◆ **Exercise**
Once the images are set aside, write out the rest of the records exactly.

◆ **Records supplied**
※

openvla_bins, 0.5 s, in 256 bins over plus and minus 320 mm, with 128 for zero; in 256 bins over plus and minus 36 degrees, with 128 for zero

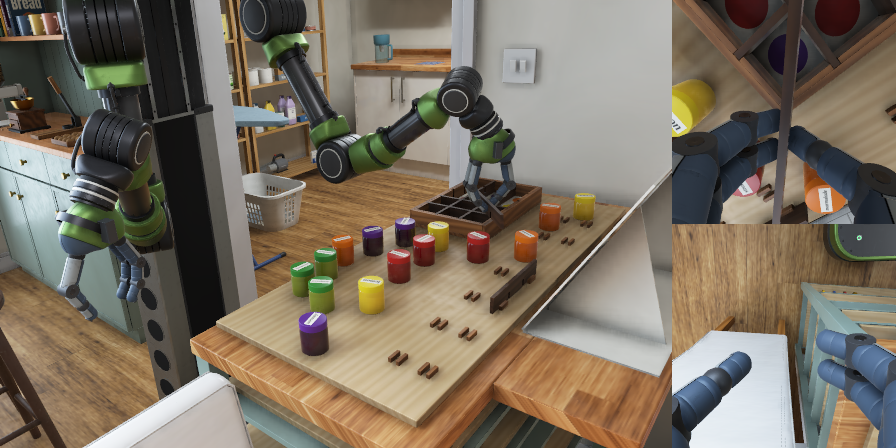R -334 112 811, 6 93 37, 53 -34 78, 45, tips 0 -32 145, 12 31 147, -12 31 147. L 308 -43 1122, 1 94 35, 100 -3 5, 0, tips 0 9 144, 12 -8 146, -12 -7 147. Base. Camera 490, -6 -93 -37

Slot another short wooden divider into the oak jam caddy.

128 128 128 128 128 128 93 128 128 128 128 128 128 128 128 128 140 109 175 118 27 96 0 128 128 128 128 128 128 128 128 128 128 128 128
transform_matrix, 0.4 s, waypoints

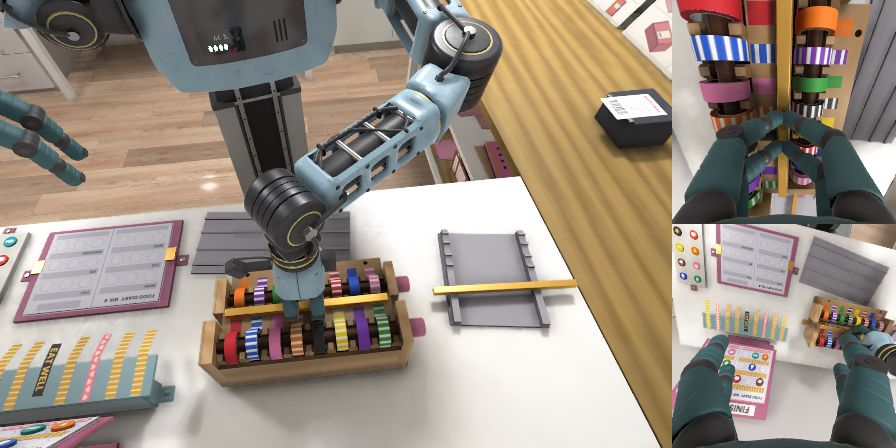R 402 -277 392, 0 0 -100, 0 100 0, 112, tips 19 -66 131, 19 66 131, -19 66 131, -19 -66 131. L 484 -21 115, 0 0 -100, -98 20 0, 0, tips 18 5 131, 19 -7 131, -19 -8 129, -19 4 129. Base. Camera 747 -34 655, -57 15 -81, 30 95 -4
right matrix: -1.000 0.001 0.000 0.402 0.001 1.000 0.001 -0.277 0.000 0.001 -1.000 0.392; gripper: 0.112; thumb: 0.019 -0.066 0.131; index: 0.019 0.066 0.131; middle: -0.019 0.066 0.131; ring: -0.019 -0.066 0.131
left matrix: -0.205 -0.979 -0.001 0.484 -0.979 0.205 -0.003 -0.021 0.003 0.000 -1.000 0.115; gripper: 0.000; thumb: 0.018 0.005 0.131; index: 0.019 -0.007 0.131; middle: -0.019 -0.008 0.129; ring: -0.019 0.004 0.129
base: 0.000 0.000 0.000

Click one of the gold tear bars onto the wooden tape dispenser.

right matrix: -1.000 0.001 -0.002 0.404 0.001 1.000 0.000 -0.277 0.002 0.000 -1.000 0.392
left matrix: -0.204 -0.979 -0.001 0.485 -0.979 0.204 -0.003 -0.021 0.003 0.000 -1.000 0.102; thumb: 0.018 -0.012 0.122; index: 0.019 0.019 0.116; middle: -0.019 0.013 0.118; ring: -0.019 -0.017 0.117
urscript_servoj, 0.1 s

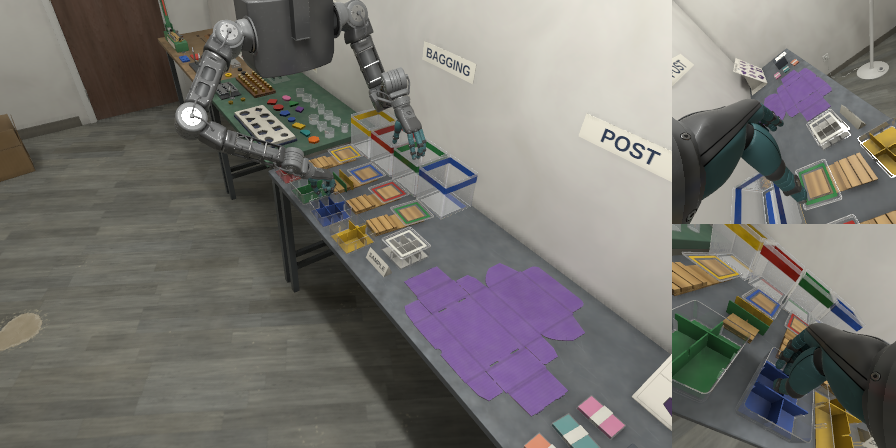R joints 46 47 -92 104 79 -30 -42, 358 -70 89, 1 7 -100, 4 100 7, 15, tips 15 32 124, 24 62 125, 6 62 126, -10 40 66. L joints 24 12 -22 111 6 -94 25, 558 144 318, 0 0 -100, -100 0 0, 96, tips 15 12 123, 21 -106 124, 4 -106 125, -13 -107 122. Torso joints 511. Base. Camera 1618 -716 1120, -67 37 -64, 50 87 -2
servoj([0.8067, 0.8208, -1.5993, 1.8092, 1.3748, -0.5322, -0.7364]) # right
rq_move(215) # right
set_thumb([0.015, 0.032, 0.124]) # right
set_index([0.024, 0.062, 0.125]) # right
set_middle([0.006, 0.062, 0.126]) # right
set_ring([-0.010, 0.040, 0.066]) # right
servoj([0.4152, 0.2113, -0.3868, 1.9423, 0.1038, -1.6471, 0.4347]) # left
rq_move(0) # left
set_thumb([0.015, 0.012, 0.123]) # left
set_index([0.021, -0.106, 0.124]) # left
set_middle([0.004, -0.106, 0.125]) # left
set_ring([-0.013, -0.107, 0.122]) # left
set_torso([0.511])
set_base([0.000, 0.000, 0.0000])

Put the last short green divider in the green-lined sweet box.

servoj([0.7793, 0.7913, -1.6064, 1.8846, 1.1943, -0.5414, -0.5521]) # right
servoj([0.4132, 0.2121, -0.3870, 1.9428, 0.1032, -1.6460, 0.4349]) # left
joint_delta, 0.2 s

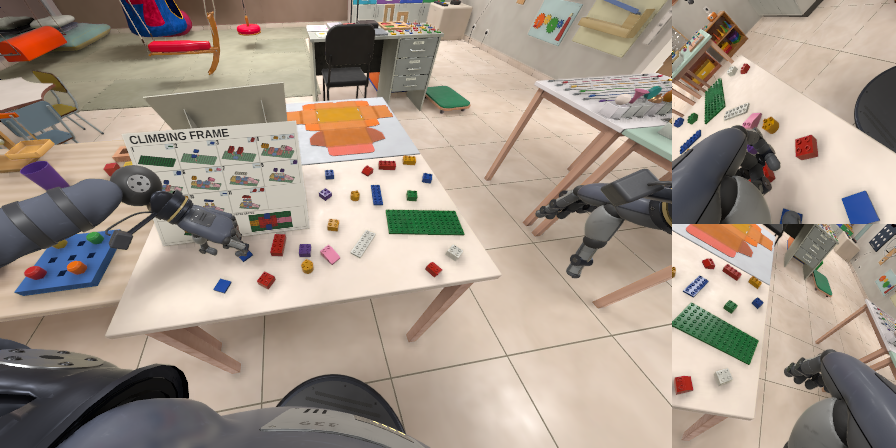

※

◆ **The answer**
openvla_bins, 0.5 s, in 256 bins over plus and minus 320 mm, with 128 for zero; in 256 bins over plus and minus 36 degrees, with 128 for zero

R -334 112 811, 6 93 37, 53 -34 78, 45, tips 0 -32 145, 12 31 147, -12 31 147. L 308 -43 1122, 1 94 35, 100 -3 5, 0, tips 0 9 144, 12 -8 146, -12 -7 147. Base. Camera 490, -6 -93 -37

Slot another short wooden divider into the oak jam caddy.

128 128 128 128 128 128 93 128 128 128 128 128 128 128 128 128 140 109 175 118 27 96 0 128 128 128 128 128 128 128 128 128 128 128 128
transform_matrix, 0.4 s, waypoints

R 402 -277 392, 0 0 -100, 0 100 0, 112, tips 19 -66 131, 19 66 131, -19 66 131, -19 -66 131. L 484 -21 115, 0 0 -100, -98 20 0, 0, tips 18 5 131, 19 -7 131, -19 -8 129, -19 4 129. Base. Camera 747 -34 655, -57 15 -81, 30 95 -4
right matrix: -1.000 0.001 0.000 0.402 0.001 1.000 0.001 -0.277 0.000 0.001 -1.000 0.392; gripper: 0.112; thumb: 0.019 -0.066 0.131; index: 0.019 0.066 0.131; middle: -0.019 0.066 0.131; ring: -0.019 -0.066 0.131
left matrix: -0.205 -0.979 -0.001 0.484 -0.979 0.205 -0.003 -0.021 0.003 0.000 -1.000 0.115; gripper: 0.000; thumb: 0.018 0.005 0.131; index: 0.019 -0.007 0.131; middle: -0.019 -0.008 0.129; ring: -0.019 0.004 0.129
base: 0.000 0.000 0.000

Click one of the gold tear bars onto the wooden tape dispenser.

right matrix: -1.000 0.001 -0.002 0.404 0.001 1.000 0.000 -0.277 0.002 0.000 -1.000 0.392
left matrix: -0.204 -0.979 -0.001 0.485 -0.979 0.204 -0.003 -0.021 0.003 0.000 -1.000 0.102; thumb: 0.018 -0.012 0.122; index: 0.019 0.019 0.116; middle: -0.019 0.013 0.118; ring: -0.019 -0.017 0.117
urscript_servoj, 0.1 s

R joints 46 47 -92 104 79 -30 -42, 358 -70 89, 1 7 -100, 4 100 7, 15, tips 15 32 124, 24 62 125, 6 62 126, -10 40 66. L joints 24 12 -22 111 6 -94 25, 558 144 318, 0 0 -100, -100 0 0, 96, tips 15 12 123, 21 -106 124, 4 -106 125, -13 -107 122. Torso joints 511. Base. Camera 1618 -716 1120, -67 37 -64, 50 87 -2
servoj([0.8067, 0.8208, -1.5993, 1.8092, 1.3748, -0.5322, -0.7364]) # right
rq_move(215) # right
set_thumb([0.015, 0.032, 0.124]) # right
set_index([0.024, 0.062, 0.125]) # right
set_middle([0.006, 0.062, 0.126]) # right
set_ring([-0.010, 0.040, 0.066]) # right
servoj([0.4152, 0.2113, -0.3868, 1.9423, 0.1038, -1.6471, 0.4347]) # left
rq_move(0) # left
set_thumb([0.015, 0.012, 0.123]) # left
set_index([0.021, -0.106, 0.124]) # left
set_middle([0.004, -0.106, 0.125]) # left
set_ring([-0.013, -0.107, 0.122]) # left
set_torso([0.511])
set_base([0.000, 0.000, 0.0000])

Put the last short green divider in the green-lined sweet box.

servoj([0.7793, 0.7913, -1.6064, 1.8846, 1.1943, -0.5414, -0.5521]) # right
servoj([0.4132, 0.2121, -0.3870, 1.9428, 0.1032, -1.6460, 0.4349]) # left
joint_delta, 0.2 s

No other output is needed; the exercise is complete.